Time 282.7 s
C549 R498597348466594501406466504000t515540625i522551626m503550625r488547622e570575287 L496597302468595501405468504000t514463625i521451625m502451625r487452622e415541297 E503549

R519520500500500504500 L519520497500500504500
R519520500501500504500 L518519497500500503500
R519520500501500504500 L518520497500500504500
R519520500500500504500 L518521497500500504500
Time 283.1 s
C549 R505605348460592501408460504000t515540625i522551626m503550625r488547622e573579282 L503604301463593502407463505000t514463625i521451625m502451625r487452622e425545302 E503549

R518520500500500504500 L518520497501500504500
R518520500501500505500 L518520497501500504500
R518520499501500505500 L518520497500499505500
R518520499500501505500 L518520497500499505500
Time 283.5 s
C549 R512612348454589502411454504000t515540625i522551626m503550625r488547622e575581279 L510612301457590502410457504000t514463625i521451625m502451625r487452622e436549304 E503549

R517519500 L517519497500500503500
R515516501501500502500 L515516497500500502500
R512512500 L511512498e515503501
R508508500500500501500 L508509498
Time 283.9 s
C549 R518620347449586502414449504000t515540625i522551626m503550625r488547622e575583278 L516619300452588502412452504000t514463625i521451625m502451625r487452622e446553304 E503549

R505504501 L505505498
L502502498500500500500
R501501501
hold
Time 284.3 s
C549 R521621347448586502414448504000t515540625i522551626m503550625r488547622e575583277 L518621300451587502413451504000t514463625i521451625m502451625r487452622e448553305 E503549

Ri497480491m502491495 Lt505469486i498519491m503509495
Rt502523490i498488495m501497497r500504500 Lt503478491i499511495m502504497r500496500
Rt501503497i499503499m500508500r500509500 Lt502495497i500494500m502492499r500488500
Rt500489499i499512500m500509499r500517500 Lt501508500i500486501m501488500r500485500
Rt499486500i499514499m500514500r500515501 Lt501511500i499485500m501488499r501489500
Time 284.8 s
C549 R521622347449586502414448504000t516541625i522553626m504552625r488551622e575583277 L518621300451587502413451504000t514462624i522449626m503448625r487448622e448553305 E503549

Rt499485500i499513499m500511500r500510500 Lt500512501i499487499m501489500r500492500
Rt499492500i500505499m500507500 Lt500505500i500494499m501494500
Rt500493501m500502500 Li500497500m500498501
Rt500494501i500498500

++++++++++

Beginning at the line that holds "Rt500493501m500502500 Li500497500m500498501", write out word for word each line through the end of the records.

Rt500493501m500502500 Li500497500m500498501
Rt500494501i500498500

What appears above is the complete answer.